Воспоминания 72 или Распечатанные уста

- А почему Она так редко ко мне заходит? Понять не могу… Может, я какая заразная?..

Такой рефрен я изредка слышу из уст моей матушки и мне трудно ей объяснить, что женщины, являющиеся реальным воплощением жизни и её продолжения, очень бояться всего, что наводит на мысли об увядании, о неизбежном уходе, уходе именно женщины – морщины, дрожание рук, редеющие волосы, и запах, безрадостный, тоскливый запах неизбежной старости…

Ведь с отцом, моим отцом Она была нежнее любой родной дочери. В общей палате, где она окружила его трепетной, искренней и тёплой заботой, никто не мог поверить, что эта, с такой любовью и лаской ухаживающая за больным стариком «девочка», как они все её называли,– невестка, а не родная кровь. И это тоже – Она.

Но сегодня я подхватываю мотив о возможной заразе, коварно угнездившейся в теле моей матушки, и мы начинаем предполагать -  что бы это могло быть?..

- Вот, если бы у меня был рак – продолжает спокойно рассуждать эта старшая медсестра – то мои девочки бы мне сказали…

Девочки – это врачихи с маминой работы, давно и безнадежно пенсионного возраста, но все еще работающие и прекрасно помнящие эту строгую старшую, которая опекала и учила их жизни, когда они, сразу после студенческой скамьи, попали в её добрые, но требовательные руки.

- Ну, конечно же! Ведь рак – он ужасно, ужасно заразный! И тебя бы обязательно заставили постоянно носить ватномарлевые повязки, а я бы просто задолбался делать ежечасовую влажную уборку и кварцевание! – тут же подхватываю я, и мы начинаем безудержно хохотать…

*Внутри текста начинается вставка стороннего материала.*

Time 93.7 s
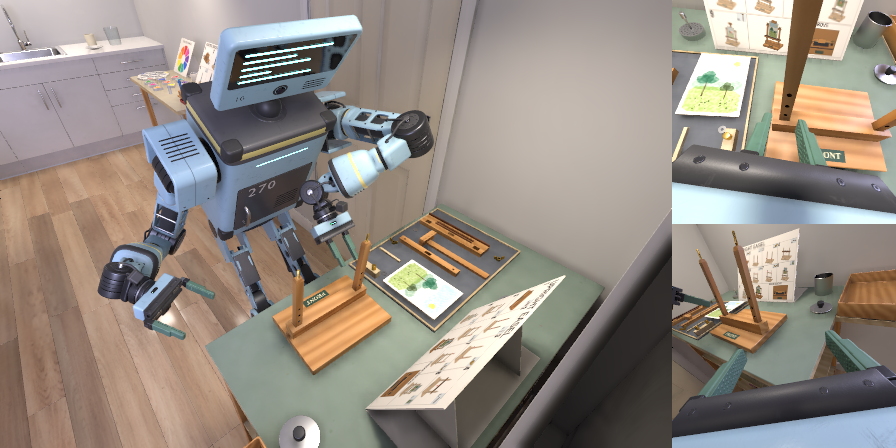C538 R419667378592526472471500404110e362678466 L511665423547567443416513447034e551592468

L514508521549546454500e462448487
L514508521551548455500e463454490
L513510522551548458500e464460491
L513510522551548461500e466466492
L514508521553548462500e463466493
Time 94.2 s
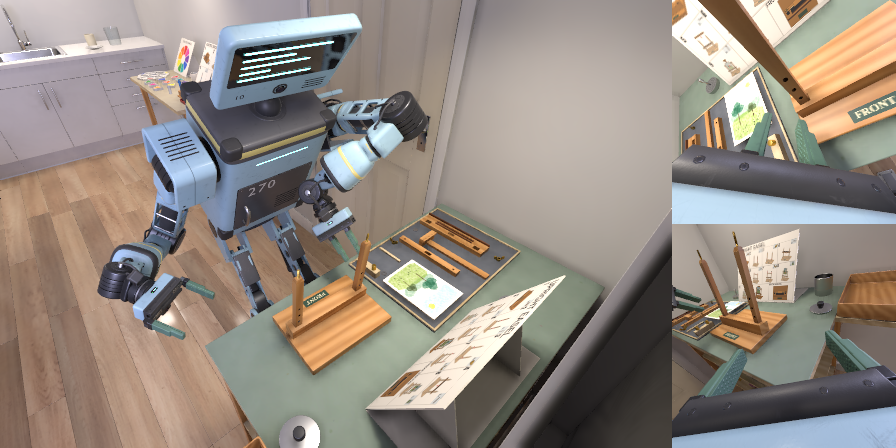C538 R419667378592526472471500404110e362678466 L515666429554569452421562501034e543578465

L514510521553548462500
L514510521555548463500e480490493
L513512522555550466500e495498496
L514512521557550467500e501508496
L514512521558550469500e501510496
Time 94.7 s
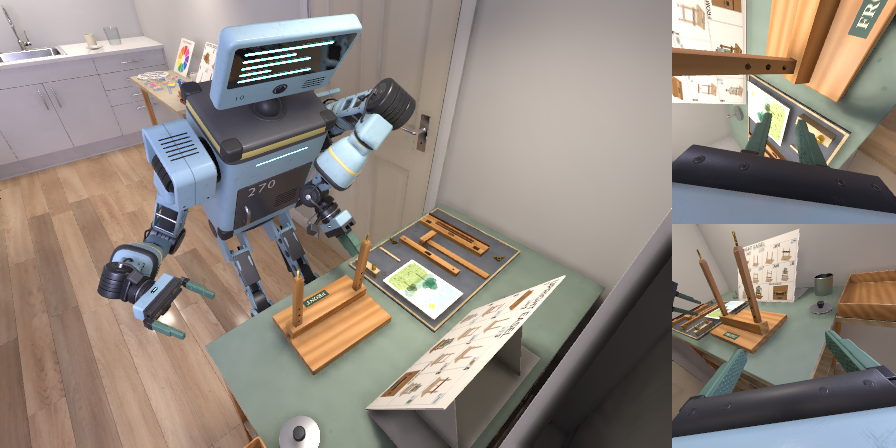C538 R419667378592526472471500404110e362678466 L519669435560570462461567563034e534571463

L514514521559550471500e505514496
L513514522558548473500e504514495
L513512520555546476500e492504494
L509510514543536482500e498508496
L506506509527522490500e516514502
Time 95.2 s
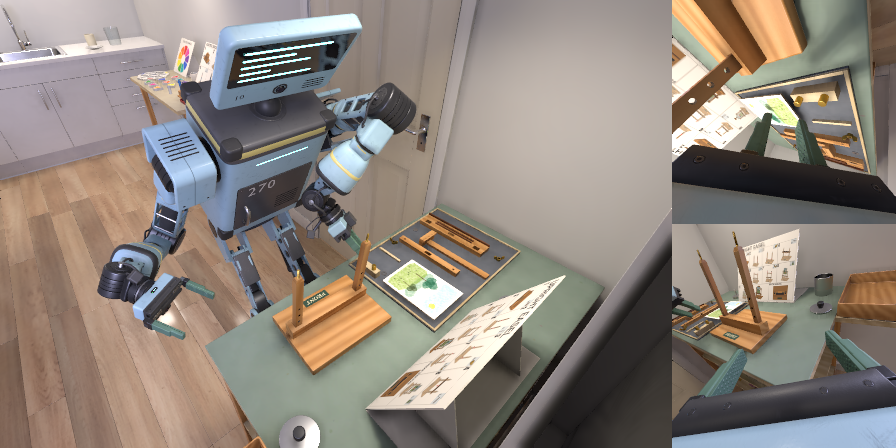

- Еще, - вдруг прекращает смеяться матушка – у меня, на последнем медосмотре  (лет, так, семь назад) в носу обнаружили полип… Но это у меня еще из Тоншаева, после фурункула, и он все в том же размере, не меняется и не растёт…

- Вот! Вот в чем все дело! Да как же ты скрывала такую страшную заразу от меня, твоего родного сына?! Что же теперь со всеми нами будет?! Нас же всех, всех теперь нещадно изолируют! Весь этаж! Весь дом! Всю улицу!!! Где твой паспорт, беспечная ты женщина?! Собирайся, мне нужно немедленно тебя где-нибудь спрятать!

Тут даже Она заглянула – чего это мы так неудержимо ржом? Вот ведь, наградил Господь родственничками…

Сложно с женщинами, иногда просто руки опускаются, до чего бывает сложно. И что же делать? Отвечать не меньшей, если не большей сложностью, и тогда можно жить и надеяться… На что? Ну, хоть на что-нибудь.

Я, например, просто не представляю своей жизни без движения, непрерывного и неуклонного движения к какой-нибудь цели и, желательно, с видимыми, ощутимыми, поддающимися размерности, промежуточными результатами. Как мой, растущий котлован за домом, как добавление, каждую неделю, по одному повтору в гимнастике, по еще одному гребку в ледяную водную даль.

И еще, хотя бы по одному, памятному мне однокласснику из родного, незабываемого, никак не отпускающего меня Днепропетровска. Тем более, что мужской перечень уже окончен, и я могу приступать к более сложной, непонятной, непостижимой, женской, наверное, лучшей половине моего класса.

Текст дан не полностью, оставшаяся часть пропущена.